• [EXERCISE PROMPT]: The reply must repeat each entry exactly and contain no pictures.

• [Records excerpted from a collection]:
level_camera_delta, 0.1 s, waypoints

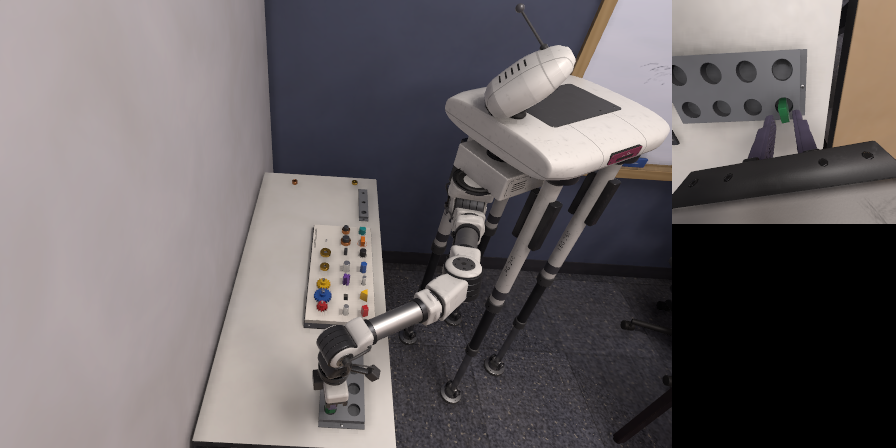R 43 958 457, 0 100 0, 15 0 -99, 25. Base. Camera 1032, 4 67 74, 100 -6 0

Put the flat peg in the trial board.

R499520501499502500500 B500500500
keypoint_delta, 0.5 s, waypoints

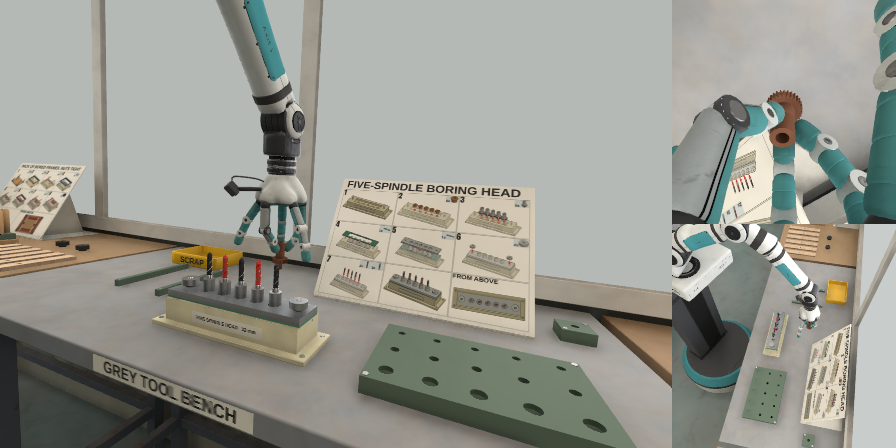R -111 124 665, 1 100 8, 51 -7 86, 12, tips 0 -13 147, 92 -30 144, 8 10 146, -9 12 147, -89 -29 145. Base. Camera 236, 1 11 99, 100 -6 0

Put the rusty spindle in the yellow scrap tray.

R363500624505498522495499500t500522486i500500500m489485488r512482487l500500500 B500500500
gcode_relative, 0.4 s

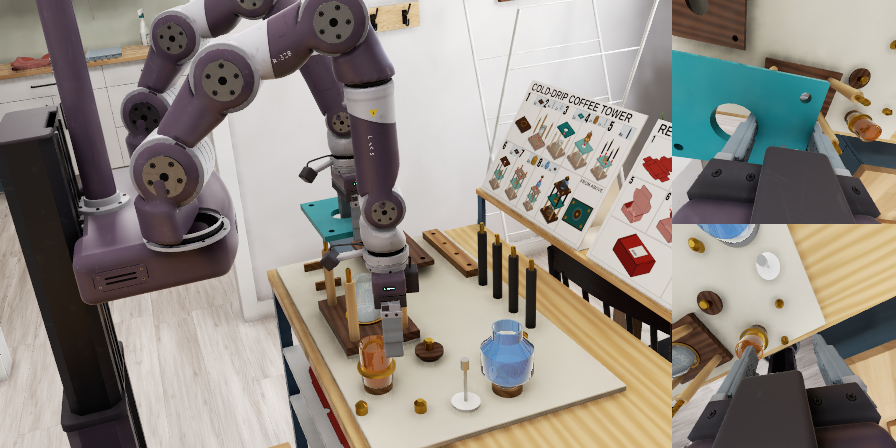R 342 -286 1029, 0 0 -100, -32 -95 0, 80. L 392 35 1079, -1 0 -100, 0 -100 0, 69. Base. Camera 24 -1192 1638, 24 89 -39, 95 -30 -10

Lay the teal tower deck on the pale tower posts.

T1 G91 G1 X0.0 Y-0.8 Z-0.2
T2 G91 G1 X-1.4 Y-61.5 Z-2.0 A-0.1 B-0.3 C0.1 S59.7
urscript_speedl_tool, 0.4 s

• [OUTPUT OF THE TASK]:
level_camera_delta, 0.1 s, waypoints

R 43 958 457, 0 100 0, 15 0 -99, 25. Base. Camera 1032, 4 67 74, 100 -6 0

Put the flat peg in the trial board.

R499520501499502500500 B500500500
keypoint_delta, 0.5 s, waypoints

R -111 124 665, 1 100 8, 51 -7 86, 12, tips 0 -13 147, 92 -30 144, 8 10 146, -9 12 147, -89 -29 145. Base. Camera 236, 1 11 99, 100 -6 0

Put the rusty spindle in the yellow scrap tray.

R363500624505498522495499500t500522486i500500500m489485488r512482487l500500500 B500500500
gcode_relative, 0.4 s

R 342 -286 1029, 0 0 -100, -32 -95 0, 80. L 392 35 1079, -1 0 -100, 0 -100 0, 69. Base. Camera 24 -1192 1638, 24 89 -39, 95 -30 -10

Lay the teal tower deck on the pale tower posts.

T1 G91 G1 X0.0 Y-0.8 Z-0.2
T2 G91 G1 X-1.4 Y-61.5 Z-2.0 A-0.1 B-0.3 C0.1 S59.7
urscript_speedl_tool, 0.4 s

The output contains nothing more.